Con exactitud de calendario, hace solo un par de horas que
cumplí veinte años desde la primera vez que pisé Turín. Fue aquel un viaje por
carretera, en autobús de línea regular, que duró veinticinco horas y que me mantuvo
en la ciudad alrededor de dos meses, al amparo de la mejor excusa que en aquel
tiempo hubiera podido permitirme: una modestísima ayuda del programa europeo Erasmus.
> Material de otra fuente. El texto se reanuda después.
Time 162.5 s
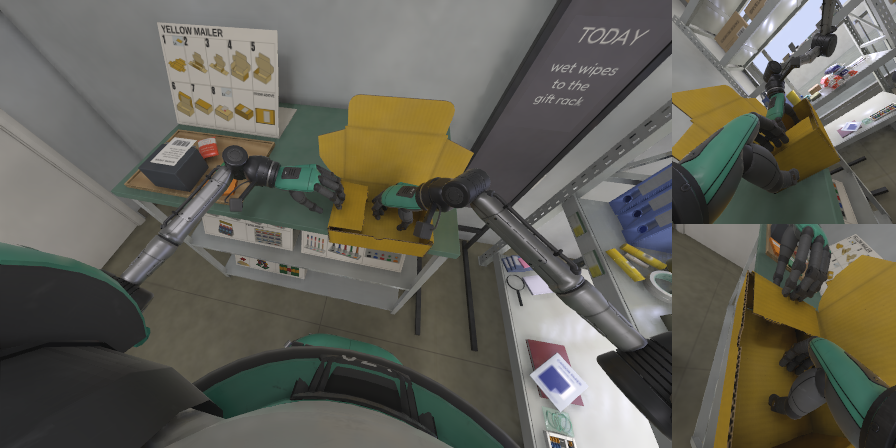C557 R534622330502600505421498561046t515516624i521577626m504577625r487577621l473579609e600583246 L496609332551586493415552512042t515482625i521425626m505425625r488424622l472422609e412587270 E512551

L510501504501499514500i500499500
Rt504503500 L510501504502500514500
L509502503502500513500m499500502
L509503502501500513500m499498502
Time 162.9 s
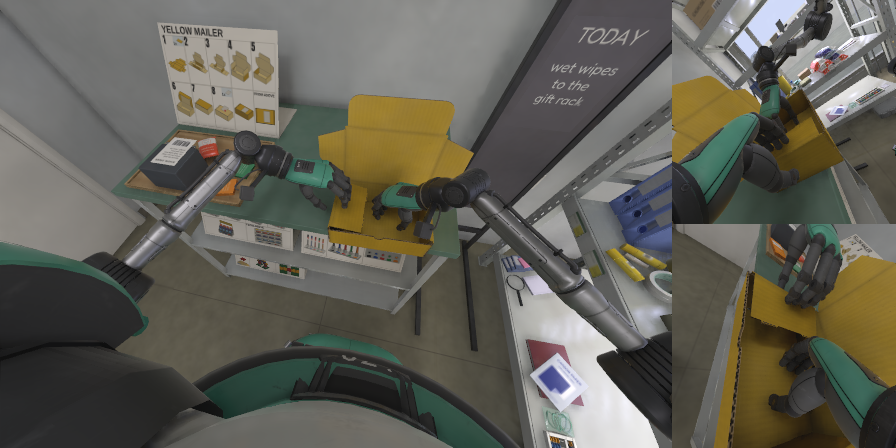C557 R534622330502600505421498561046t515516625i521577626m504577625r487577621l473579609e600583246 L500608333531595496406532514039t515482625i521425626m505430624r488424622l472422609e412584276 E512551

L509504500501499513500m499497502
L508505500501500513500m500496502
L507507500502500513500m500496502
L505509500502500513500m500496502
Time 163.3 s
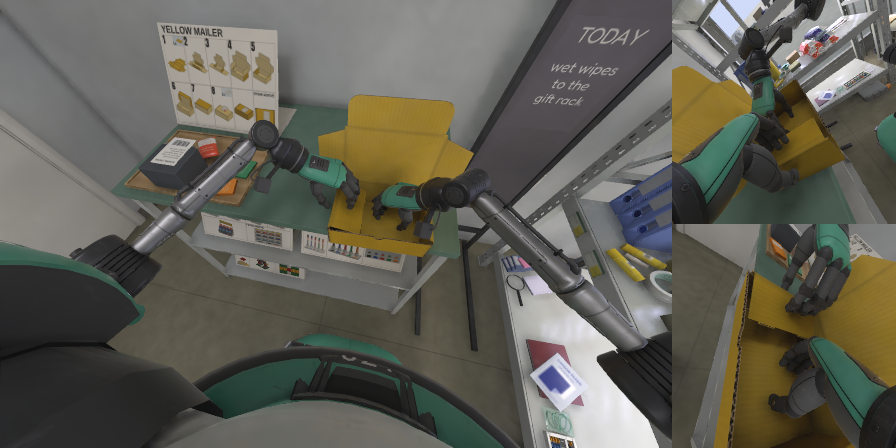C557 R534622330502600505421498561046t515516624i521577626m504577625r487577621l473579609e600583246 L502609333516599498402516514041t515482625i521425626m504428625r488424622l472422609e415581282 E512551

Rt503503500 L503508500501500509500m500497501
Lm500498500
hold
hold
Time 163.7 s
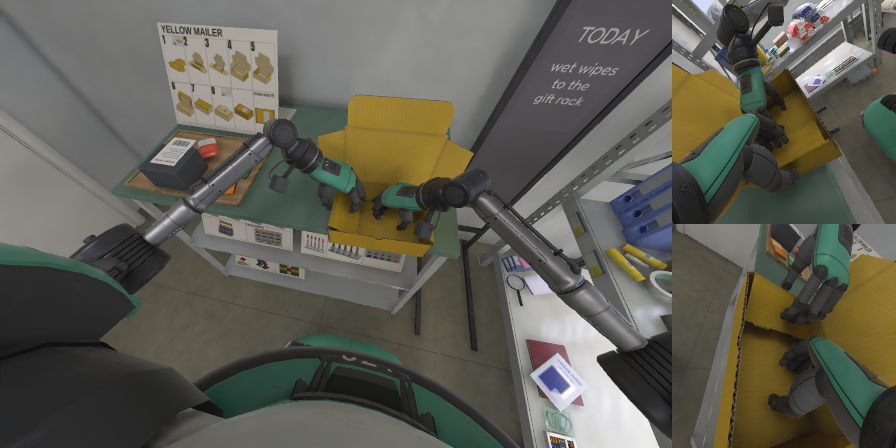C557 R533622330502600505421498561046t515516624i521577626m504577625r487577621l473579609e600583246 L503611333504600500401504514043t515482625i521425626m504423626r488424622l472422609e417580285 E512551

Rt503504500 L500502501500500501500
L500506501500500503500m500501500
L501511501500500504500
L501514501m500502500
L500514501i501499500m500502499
Volví en 2004, en un vuelo con escala en Barcelona, ansioso por redescubrir los
espacios huidizos de una fascinación iniciática que -tales eran mis
pretensiones- iba a cristalizar muy pronto en una novela que reflejaría
mis tímidas andanzas de ambientación estudiantil y que no eludiría el gravitar
entreverado de dos ilustres suicidas, Pavese y Primo Levi, a rebufo de un
tercero que en las postrimerías de 1888 extravió allí su cordura: Friedrich
Nietzsche.
El domingo 30 de diciembre último he retornado a Turín, esta
vez entrando por la emblemática estación de Porta Nuova, tras aterrizar a media
mañana en Bérgamo. Han sido cinco o seis jornadas de frío alpino, cómo no, y de
un trasiego obsesivo bajo los soportales de calles y plazas en las que ya no se
atisbaban, como antaño, los escenarios de mi futura ficción, sino que eran para
mí, ahora, plazas y calles de tinta y de papel, plazas y calles que se me
anunciaban a través de los párrafos y las secuencias que he ido perfilando
afanosamente durante quince o dieciséis años. De manera que comimos en el
Platti, favorito de Pavese, emulando de nuevo su camino desesperado hasta las
inmediaciones del albergo Roma; muy cerca de allí, fotografié la puerta y la
fachada del edificio donde nació y vivió y saltó por la escalera Primo Levi;
nos tomamos el aperitivo vespertino en el café Elena, en la magnífica piazza
Vittorio, justo junto a la ventana donde imaginé, en mi anterior visita de
2004, la conversación imposible entre dos personajes que ignoraban ser los
fantasmas respectivos de Nietzsche y de Pavese; de madrugada, en la barra del
mismo Flora donde me pusieron tantos cappuccinos, degustamos la primera cerveza de este año; tomamos el bicerin del Fiorio,
atrapamos la puesta de sol desde el puente de piedra sobre el Po, adquirimos
libros, muchos libros, y retamos todas las supersticiones de esta ciudad
supersticiosa subiendo a la Mole de Antonelli o pisando el adoquín del torito
en la piazza San Carlo. El día 3, al atravesar el Castello, me ha parecido que
un hombre no más joven que yo, con los inconfundibles bigotes largos y el atuendo de
otro siglo, profería blasfemias de loco y decía ser el Anticristo mientras abrazaba un caballo de tiro cuyo amo
venía maltratando con la punta del látigo.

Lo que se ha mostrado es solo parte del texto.